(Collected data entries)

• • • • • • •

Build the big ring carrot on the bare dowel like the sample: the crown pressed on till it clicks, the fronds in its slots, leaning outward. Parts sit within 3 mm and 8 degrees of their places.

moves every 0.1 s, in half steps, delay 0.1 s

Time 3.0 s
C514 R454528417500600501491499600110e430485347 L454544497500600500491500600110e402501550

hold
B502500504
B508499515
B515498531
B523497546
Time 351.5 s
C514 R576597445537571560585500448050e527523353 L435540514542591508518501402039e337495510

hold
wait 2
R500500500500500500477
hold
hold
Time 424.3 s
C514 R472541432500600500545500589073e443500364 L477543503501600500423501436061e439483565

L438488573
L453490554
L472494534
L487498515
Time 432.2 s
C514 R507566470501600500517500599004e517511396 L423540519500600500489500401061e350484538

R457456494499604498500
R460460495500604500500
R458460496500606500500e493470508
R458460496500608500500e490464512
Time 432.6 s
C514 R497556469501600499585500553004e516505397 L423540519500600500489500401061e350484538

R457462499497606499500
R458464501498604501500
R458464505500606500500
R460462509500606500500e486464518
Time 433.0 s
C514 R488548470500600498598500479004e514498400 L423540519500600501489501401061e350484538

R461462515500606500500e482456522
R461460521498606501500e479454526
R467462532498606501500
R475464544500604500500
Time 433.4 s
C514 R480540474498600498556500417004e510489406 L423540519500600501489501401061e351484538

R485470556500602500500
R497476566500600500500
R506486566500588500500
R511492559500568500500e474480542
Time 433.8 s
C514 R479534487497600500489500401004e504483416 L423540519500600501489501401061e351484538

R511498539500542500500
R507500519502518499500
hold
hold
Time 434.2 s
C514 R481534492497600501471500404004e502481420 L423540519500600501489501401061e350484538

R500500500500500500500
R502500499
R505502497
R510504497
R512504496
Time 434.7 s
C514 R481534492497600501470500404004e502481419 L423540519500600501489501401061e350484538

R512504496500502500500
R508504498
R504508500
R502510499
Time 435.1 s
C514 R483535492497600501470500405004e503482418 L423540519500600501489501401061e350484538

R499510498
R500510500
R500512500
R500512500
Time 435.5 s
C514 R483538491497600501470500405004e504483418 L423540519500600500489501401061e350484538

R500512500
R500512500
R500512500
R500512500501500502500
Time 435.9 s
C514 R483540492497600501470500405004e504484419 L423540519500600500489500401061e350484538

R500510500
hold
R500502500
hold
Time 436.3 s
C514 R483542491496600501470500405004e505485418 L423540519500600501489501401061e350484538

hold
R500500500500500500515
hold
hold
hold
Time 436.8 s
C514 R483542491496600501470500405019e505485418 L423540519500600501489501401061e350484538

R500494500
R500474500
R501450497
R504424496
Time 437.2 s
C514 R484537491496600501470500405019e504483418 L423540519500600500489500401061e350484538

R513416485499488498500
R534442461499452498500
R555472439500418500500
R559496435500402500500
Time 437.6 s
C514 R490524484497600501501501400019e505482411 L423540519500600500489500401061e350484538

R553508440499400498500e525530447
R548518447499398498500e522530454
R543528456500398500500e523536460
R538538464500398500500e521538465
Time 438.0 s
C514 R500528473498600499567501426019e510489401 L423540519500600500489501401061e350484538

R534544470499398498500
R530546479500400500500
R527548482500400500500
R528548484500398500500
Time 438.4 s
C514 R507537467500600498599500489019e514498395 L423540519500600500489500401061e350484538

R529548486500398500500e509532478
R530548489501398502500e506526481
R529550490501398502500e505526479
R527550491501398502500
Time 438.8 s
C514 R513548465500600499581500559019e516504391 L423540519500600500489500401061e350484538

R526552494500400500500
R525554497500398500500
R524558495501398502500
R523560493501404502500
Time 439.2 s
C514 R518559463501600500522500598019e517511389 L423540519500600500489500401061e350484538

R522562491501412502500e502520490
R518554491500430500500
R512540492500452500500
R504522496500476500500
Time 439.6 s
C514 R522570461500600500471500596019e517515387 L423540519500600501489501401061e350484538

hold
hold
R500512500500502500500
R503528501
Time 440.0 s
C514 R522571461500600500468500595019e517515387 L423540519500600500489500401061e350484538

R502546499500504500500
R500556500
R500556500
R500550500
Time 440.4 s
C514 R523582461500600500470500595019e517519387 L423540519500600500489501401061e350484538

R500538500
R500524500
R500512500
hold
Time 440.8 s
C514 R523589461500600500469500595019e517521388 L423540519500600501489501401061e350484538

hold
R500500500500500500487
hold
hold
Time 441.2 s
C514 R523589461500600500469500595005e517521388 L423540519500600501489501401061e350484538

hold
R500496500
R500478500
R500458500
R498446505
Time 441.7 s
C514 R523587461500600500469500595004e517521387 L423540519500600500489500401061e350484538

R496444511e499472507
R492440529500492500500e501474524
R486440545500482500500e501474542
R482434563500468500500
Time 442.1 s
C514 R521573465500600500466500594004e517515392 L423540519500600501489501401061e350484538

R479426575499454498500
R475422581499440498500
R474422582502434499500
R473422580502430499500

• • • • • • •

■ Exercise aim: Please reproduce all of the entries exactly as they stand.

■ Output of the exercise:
Build the big ring carrot on the bare dowel like the sample: the crown pressed on till it clicks, the fronds in its slots, leaning outward. Parts sit within 3 mm and 8 degrees of their places.

moves every 0.1 s, in half steps, delay 0.1 s

Time 3.0 s
C514 R454528417500600501491499600110e430485347 L454544497500600500491500600110e402501550

hold
B502500504
B508499515
B515498531
B523497546
Time 351.5 s
C514 R576597445537571560585500448050e527523353 L435540514542591508518501402039e337495510

hold
wait 2
R500500500500500500477
hold
hold
Time 424.3 s
C514 R472541432500600500545500589073e443500364 L477543503501600500423501436061e439483565

L438488573
L453490554
L472494534
L487498515
Time 432.2 s
C514 R507566470501600500517500599004e517511396 L423540519500600500489500401061e350484538

R457456494499604498500
R460460495500604500500
R458460496500606500500e493470508
R458460496500608500500e490464512
Time 432.6 s
C514 R497556469501600499585500553004e516505397 L423540519500600500489500401061e350484538

R457462499497606499500
R458464501498604501500
R458464505500606500500
R460462509500606500500e486464518
Time 433.0 s
C514 R488548470500600498598500479004e514498400 L423540519500600501489501401061e350484538

R461462515500606500500e482456522
R461460521498606501500e479454526
R467462532498606501500
R475464544500604500500
Time 433.4 s
C514 R480540474498600498556500417004e510489406 L423540519500600501489501401061e351484538

R485470556500602500500
R497476566500600500500
R506486566500588500500
R511492559500568500500e474480542
Time 433.8 s
C514 R479534487497600500489500401004e504483416 L423540519500600501489501401061e351484538

R511498539500542500500
R507500519502518499500
hold
hold
Time 434.2 s
C514 R481534492497600501471500404004e502481420 L423540519500600501489501401061e350484538

R500500500500500500500
R502500499
R505502497
R510504497
R512504496
Time 434.7 s
C514 R481534492497600501470500404004e502481419 L423540519500600501489501401061e350484538

R512504496500502500500
R508504498
R504508500
R502510499
Time 435.1 s
C514 R483535492497600501470500405004e503482418 L423540519500600501489501401061e350484538

R499510498
R500510500
R500512500
R500512500
Time 435.5 s
C514 R483538491497600501470500405004e504483418 L423540519500600500489501401061e350484538

R500512500
R500512500
R500512500
R500512500501500502500
Time 435.9 s
C514 R483540492497600501470500405004e504484419 L423540519500600500489500401061e350484538

R500510500
hold
R500502500
hold
Time 436.3 s
C514 R483542491496600501470500405004e505485418 L423540519500600501489501401061e350484538

hold
R500500500500500500515
hold
hold
hold
Time 436.8 s
C514 R483542491496600501470500405019e505485418 L423540519500600501489501401061e350484538

R500494500
R500474500
R501450497
R504424496
Time 437.2 s
C514 R484537491496600501470500405019e504483418 L423540519500600500489500401061e350484538

R513416485499488498500
R534442461499452498500
R555472439500418500500
R559496435500402500500
Time 437.6 s
C514 R490524484497600501501501400019e505482411 L423540519500600500489500401061e350484538

R553508440499400498500e525530447
R548518447499398498500e522530454
R543528456500398500500e523536460
R538538464500398500500e521538465
Time 438.0 s
C514 R500528473498600499567501426019e510489401 L423540519500600500489501401061e350484538

R534544470499398498500
R530546479500400500500
R527548482500400500500
R528548484500398500500
Time 438.4 s
C514 R507537467500600498599500489019e514498395 L423540519500600500489500401061e350484538

R529548486500398500500e509532478
R530548489501398502500e506526481
R529550490501398502500e505526479
R527550491501398502500
Time 438.8 s
C514 R513548465500600499581500559019e516504391 L423540519500600500489500401061e350484538

R526552494500400500500
R525554497500398500500
R524558495501398502500
R523560493501404502500
Time 439.2 s
C514 R518559463501600500522500598019e517511389 L423540519500600500489500401061e350484538

R522562491501412502500e502520490
R518554491500430500500
R512540492500452500500
R504522496500476500500
Time 439.6 s
C514 R522570461500600500471500596019e517515387 L423540519500600501489501401061e350484538

hold
hold
R500512500500502500500
R503528501
Time 440.0 s
C514 R522571461500600500468500595019e517515387 L423540519500600500489500401061e350484538

R502546499500504500500
R500556500
R500556500
R500550500
Time 440.4 s
C514 R523582461500600500470500595019e517519387 L423540519500600500489501401061e350484538

R500538500
R500524500
R500512500
hold
Time 440.8 s
C514 R523589461500600500469500595019e517521388 L423540519500600501489501401061e350484538

hold
R500500500500500500487
hold
hold
Time 441.2 s
C514 R523589461500600500469500595005e517521388 L423540519500600501489501401061e350484538

hold
R500496500
R500478500
R500458500
R498446505
Time 441.7 s
C514 R523587461500600500469500595004e517521387 L423540519500600500489500401061e350484538

R496444511e499472507
R492440529500492500500e501474524
R486440545500482500500e501474542
R482434563500468500500
Time 442.1 s
C514 R521573465500600500466500594004e517515392 L423540519500600501489501401061e350484538

R479426575499454498500
R475422581499440498500
R474422582502434499500
R473422580502430499500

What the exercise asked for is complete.